In this case study

Growth models

Slapp's growth stack is four models and a set of rules that decide which push notifications are sent.

Hook signals

Fourteen evaluators run every two hours and look for reasons to bring someone back: a close friend posted, a birthday was missed, profile views spiked, friends are partying now, a group or post is trending, an event is recommended, there is an unseen feed summary, and more. Each signal has its own cooldown, from 12 hours to 7 days, and all of them sit under a global cap of three proactive pushes per user per day.

Each signal is a candidate, and every candidate passes through the ranker below before anything is sent.

The notification ranker

The ranker has two heads: whether the push would be opened within an hour, and whether the user is at risk of churning. Its features are one-hot indicators for the 12 notification types plus user state. It retrains nightly.

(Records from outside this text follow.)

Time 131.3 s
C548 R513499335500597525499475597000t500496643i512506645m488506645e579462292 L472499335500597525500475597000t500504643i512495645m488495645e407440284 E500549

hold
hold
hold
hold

The live gate passes a send when:

Notification gate
150·P(open) − 5·P(churn) ≥ 0.3

A simulator validated the gate at a 50% cut in volume with 87.6% open recall. A kill switch keeps the model training while bypassing the gate, and suppressions are counted on the admin dashboard.

Churn risk

The churn model predicts whether a user who has been active in the last three days will be inactive in the next 24 hours. It trains weekly, on Sunday at 03:00, on daily snapshots with eleven features scaled to unit ranges: days since active over 3, sessions over 10, friends over 100, and so on.

Dispatch runs at 18:00 daily and targets the persuadable band, scores between 0.55 and 0.85. Users below the band are unlikely to leave, and users above it are unlikely to be won back. A 10% holdback is logged as a control group, so the effect of the win-back push is measured against people who did not receive it. The push deep-links to the user's highest-scoring unseen post.

Post propensity

Post propensity predicts whether a user will post in the next seven days, from twelve features taken from the window 30 to 7 days ago. The gap keeps the features from overlapping the label window. The cache refreshes nightly.

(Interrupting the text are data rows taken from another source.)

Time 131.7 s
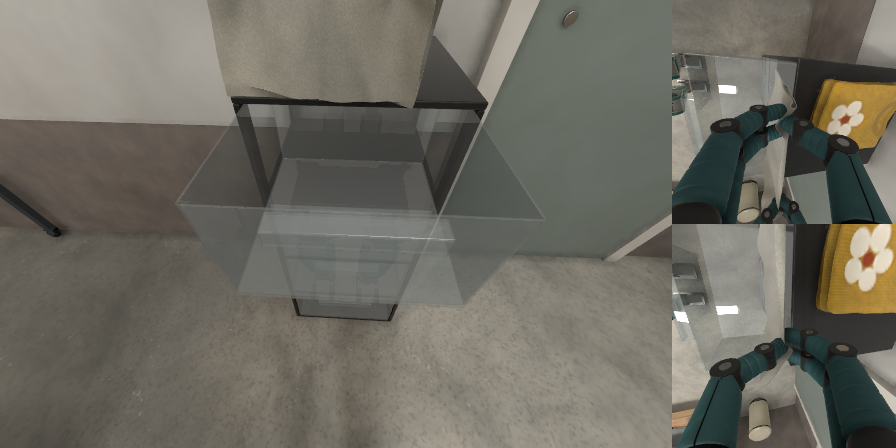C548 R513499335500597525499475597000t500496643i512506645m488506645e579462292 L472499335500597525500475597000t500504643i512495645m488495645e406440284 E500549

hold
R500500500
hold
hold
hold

The model is used mainly for interpretation. Its second strongest predictor of posting is that a user's top friends have posted recently, which became the "your circle is active" nudge.

Retention importance

Retention importance predicts whether a user returns next week, given the surfaces they used this week: per-user counts across 12 surfaces, capped at 25, plus active days, friend count and tenure, fifteen features in all, retrained weekly. Its coefficients are partial effects, and they are used to rank which surface to experiment on next.

Rules around the models

All four models are logistic regressions trained inside Convex, with their weights stored in tables and inspected from admin pages. These fixed rules apply regardless of the models: the global cap of three proactive pushes per user per day, the per-signal cooldowns, and the loyalty club floors of 48 hours between merchant pushes and quiet hours from 22:00 to 09:00.